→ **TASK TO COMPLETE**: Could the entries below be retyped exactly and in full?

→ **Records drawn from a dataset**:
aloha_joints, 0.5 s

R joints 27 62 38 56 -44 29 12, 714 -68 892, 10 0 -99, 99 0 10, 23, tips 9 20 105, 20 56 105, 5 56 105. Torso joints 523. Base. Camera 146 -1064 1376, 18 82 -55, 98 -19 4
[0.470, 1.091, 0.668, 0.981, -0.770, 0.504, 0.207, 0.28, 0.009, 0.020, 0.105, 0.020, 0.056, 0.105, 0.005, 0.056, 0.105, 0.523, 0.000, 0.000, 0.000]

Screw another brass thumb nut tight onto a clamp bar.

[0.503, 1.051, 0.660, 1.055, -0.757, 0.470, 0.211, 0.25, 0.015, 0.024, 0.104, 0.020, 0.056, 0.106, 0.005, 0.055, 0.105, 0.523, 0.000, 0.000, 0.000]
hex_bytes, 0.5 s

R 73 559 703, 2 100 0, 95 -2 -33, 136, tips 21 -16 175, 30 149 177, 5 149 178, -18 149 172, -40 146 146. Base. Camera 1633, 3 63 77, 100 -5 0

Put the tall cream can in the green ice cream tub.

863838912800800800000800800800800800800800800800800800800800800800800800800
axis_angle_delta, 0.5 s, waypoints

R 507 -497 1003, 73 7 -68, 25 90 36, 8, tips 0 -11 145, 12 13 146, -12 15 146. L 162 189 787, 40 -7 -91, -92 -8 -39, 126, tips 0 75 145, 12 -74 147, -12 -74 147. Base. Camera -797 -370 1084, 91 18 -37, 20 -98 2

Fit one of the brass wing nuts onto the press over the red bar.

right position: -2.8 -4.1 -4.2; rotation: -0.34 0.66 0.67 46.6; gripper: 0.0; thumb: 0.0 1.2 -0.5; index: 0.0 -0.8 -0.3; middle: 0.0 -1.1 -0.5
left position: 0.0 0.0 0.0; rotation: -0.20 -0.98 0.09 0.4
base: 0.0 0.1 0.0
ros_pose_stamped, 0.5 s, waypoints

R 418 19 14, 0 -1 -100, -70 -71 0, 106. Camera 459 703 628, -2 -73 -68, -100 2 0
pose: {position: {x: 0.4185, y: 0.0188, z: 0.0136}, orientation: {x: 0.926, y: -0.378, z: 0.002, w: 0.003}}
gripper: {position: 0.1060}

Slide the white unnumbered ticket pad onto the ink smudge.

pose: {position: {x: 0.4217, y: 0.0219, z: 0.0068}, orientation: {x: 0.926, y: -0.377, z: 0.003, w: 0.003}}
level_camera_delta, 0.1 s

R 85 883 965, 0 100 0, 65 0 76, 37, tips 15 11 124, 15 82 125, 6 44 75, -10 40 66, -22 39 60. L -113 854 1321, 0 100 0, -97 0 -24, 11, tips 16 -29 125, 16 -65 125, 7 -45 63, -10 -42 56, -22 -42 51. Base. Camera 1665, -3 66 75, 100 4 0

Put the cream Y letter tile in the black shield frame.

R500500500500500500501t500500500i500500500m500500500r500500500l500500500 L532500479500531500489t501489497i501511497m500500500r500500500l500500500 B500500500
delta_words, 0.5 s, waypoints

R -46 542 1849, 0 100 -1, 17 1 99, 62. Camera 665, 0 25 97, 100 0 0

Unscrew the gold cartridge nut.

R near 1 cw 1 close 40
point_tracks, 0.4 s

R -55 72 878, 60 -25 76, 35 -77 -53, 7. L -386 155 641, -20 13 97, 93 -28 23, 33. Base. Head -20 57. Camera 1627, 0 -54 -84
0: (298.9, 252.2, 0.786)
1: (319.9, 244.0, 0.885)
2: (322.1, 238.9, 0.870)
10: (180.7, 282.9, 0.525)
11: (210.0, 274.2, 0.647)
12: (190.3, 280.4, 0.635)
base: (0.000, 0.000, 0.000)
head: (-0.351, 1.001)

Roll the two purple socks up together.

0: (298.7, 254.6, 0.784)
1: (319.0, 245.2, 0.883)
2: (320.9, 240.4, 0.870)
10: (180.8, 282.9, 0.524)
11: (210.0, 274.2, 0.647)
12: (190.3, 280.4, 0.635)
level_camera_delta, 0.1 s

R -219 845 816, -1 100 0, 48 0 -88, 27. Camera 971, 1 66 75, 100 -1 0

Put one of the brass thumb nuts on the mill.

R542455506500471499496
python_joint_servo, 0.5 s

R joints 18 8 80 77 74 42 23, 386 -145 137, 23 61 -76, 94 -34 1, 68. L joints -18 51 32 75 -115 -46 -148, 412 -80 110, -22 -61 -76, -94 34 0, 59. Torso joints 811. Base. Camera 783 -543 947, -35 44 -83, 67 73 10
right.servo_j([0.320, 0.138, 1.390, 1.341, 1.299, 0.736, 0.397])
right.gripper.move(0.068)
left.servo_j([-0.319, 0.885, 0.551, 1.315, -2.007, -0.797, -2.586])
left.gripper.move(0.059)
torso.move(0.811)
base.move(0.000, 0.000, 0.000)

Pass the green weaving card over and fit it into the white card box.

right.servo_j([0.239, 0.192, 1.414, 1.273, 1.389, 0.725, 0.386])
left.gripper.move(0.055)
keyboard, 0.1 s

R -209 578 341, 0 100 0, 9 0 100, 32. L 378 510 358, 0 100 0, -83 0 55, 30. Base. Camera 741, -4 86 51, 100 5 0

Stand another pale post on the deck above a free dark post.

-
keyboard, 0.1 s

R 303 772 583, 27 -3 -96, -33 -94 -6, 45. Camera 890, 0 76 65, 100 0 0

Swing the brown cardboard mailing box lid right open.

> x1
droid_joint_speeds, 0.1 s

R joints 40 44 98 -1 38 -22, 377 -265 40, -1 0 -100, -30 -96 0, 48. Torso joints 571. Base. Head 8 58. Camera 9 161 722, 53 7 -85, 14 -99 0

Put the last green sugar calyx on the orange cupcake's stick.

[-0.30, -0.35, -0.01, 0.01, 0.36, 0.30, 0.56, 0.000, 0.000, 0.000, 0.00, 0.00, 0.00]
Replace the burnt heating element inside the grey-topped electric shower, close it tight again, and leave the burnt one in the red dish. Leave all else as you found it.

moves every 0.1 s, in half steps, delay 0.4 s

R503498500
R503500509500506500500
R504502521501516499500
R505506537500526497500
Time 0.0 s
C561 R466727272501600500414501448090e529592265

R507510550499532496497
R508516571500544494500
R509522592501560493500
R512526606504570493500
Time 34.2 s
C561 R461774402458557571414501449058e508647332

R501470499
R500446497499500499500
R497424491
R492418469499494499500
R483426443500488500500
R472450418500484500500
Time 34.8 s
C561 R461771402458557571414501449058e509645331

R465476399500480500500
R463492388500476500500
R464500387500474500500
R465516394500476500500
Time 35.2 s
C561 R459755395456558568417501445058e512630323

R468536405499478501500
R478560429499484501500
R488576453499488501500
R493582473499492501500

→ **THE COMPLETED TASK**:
aloha_joints, 0.5 s

R joints 27 62 38 56 -44 29 12, 714 -68 892, 10 0 -99, 99 0 10, 23, tips 9 20 105, 20 56 105, 5 56 105. Torso joints 523. Base. Camera 146 -1064 1376, 18 82 -55, 98 -19 4
[0.470, 1.091, 0.668, 0.981, -0.770, 0.504, 0.207, 0.28, 0.009, 0.020, 0.105, 0.020, 0.056, 0.105, 0.005, 0.056, 0.105, 0.523, 0.000, 0.000, 0.000]

Screw another brass thumb nut tight onto a clamp bar.

[0.503, 1.051, 0.660, 1.055, -0.757, 0.470, 0.211, 0.25, 0.015, 0.024, 0.104, 0.020, 0.056, 0.106, 0.005, 0.055, 0.105, 0.523, 0.000, 0.000, 0.000]
hex_bytes, 0.5 s

R 73 559 703, 2 100 0, 95 -2 -33, 136, tips 21 -16 175, 30 149 177, 5 149 178, -18 149 172, -40 146 146. Base. Camera 1633, 3 63 77, 100 -5 0

Put the tall cream can in the green ice cream tub.

863838912800800800000800800800800800800800800800800800800800800800800800800
axis_angle_delta, 0.5 s, waypoints

R 507 -497 1003, 73 7 -68, 25 90 36, 8, tips 0 -11 145, 12 13 146, -12 15 146. L 162 189 787, 40 -7 -91, -92 -8 -39, 126, tips 0 75 145, 12 -74 147, -12 -74 147. Base. Camera -797 -370 1084, 91 18 -37, 20 -98 2

Fit one of the brass wing nuts onto the press over the red bar.

right position: -2.8 -4.1 -4.2; rotation: -0.34 0.66 0.67 46.6; gripper: 0.0; thumb: 0.0 1.2 -0.5; index: 0.0 -0.8 -0.3; middle: 0.0 -1.1 -0.5
left position: 0.0 0.0 0.0; rotation: -0.20 -0.98 0.09 0.4
base: 0.0 0.1 0.0
ros_pose_stamped, 0.5 s, waypoints

R 418 19 14, 0 -1 -100, -70 -71 0, 106. Camera 459 703 628, -2 -73 -68, -100 2 0
pose: {position: {x: 0.4185, y: 0.0188, z: 0.0136}, orientation: {x: 0.926, y: -0.378, z: 0.002, w: 0.003}}
gripper: {position: 0.1060}

Slide the white unnumbered ticket pad onto the ink smudge.

pose: {position: {x: 0.4217, y: 0.0219, z: 0.0068}, orientation: {x: 0.926, y: -0.377, z: 0.003, w: 0.003}}
level_camera_delta, 0.1 s

R 85 883 965, 0 100 0, 65 0 76, 37, tips 15 11 124, 15 82 125, 6 44 75, -10 40 66, -22 39 60. L -113 854 1321, 0 100 0, -97 0 -24, 11, tips 16 -29 125, 16 -65 125, 7 -45 63, -10 -42 56, -22 -42 51. Base. Camera 1665, -3 66 75, 100 4 0

Put the cream Y letter tile in the black shield frame.

R500500500500500500501t500500500i500500500m500500500r500500500l500500500 L532500479500531500489t501489497i501511497m500500500r500500500l500500500 B500500500
delta_words, 0.5 s, waypoints

R -46 542 1849, 0 100 -1, 17 1 99, 62. Camera 665, 0 25 97, 100 0 0

Unscrew the gold cartridge nut.

R near 1 cw 1 close 40
point_tracks, 0.4 s

R -55 72 878, 60 -25 76, 35 -77 -53, 7. L -386 155 641, -20 13 97, 93 -28 23, 33. Base. Head -20 57. Camera 1627, 0 -54 -84
0: (298.9, 252.2, 0.786)
1: (319.9, 244.0, 0.885)
2: (322.1, 238.9, 0.870)
10: (180.7, 282.9, 0.525)
11: (210.0, 274.2, 0.647)
12: (190.3, 280.4, 0.635)
base: (0.000, 0.000, 0.000)
head: (-0.351, 1.001)

Roll the two purple socks up together.

0: (298.7, 254.6, 0.784)
1: (319.0, 245.2, 0.883)
2: (320.9, 240.4, 0.870)
10: (180.8, 282.9, 0.524)
11: (210.0, 274.2, 0.647)
12: (190.3, 280.4, 0.635)
level_camera_delta, 0.1 s

R -219 845 816, -1 100 0, 48 0 -88, 27. Camera 971, 1 66 75, 100 -1 0

Put one of the brass thumb nuts on the mill.

R542455506500471499496
python_joint_servo, 0.5 s

R joints 18 8 80 77 74 42 23, 386 -145 137, 23 61 -76, 94 -34 1, 68. L joints -18 51 32 75 -115 -46 -148, 412 -80 110, -22 -61 -76, -94 34 0, 59. Torso joints 811. Base. Camera 783 -543 947, -35 44 -83, 67 73 10
right.servo_j([0.320, 0.138, 1.390, 1.341, 1.299, 0.736, 0.397])
right.gripper.move(0.068)
left.servo_j([-0.319, 0.885, 0.551, 1.315, -2.007, -0.797, -2.586])
left.gripper.move(0.059)
torso.move(0.811)
base.move(0.000, 0.000, 0.000)

Pass the green weaving card over and fit it into the white card box.

right.servo_j([0.239, 0.192, 1.414, 1.273, 1.389, 0.725, 0.386])
left.gripper.move(0.055)
keyboard, 0.1 s

R -209 578 341, 0 100 0, 9 0 100, 32. L 378 510 358, 0 100 0, -83 0 55, 30. Base. Camera 741, -4 86 51, 100 5 0

Stand another pale post on the deck above a free dark post.

-
keyboard, 0.1 s

R 303 772 583, 27 -3 -96, -33 -94 -6, 45. Camera 890, 0 76 65, 100 0 0

Swing the brown cardboard mailing box lid right open.

> x1
droid_joint_speeds, 0.1 s

R joints 40 44 98 -1 38 -22, 377 -265 40, -1 0 -100, -30 -96 0, 48. Torso joints 571. Base. Head 8 58. Camera 9 161 722, 53 7 -85, 14 -99 0

Put the last green sugar calyx on the orange cupcake's stick.

[-0.30, -0.35, -0.01, 0.01, 0.36, 0.30, 0.56, 0.000, 0.000, 0.000, 0.00, 0.00, 0.00]
Replace the burnt heating element inside the grey-topped electric shower, close it tight again, and leave the burnt one in the red dish. Leave all else as you found it.

moves every 0.1 s, in half steps, delay 0.4 s

R503498500
R503500509500506500500
R504502521501516499500
R505506537500526497500
Time 0.0 s
C561 R466727272501600500414501448090e529592265

R507510550499532496497
R508516571500544494500
R509522592501560493500
R512526606504570493500
Time 34.2 s
C561 R461774402458557571414501449058e508647332

R501470499
R500446497499500499500
R497424491
R492418469499494499500
R483426443500488500500
R472450418500484500500
Time 34.8 s
C561 R461771402458557571414501449058e509645331

R465476399500480500500
R463492388500476500500
R464500387500474500500
R465516394500476500500
Time 35.2 s
C561 R459755395456558568417501445058e512630323

R468536405499478501500
R478560429499484501500
R488576453499488501500
R493582473499492501500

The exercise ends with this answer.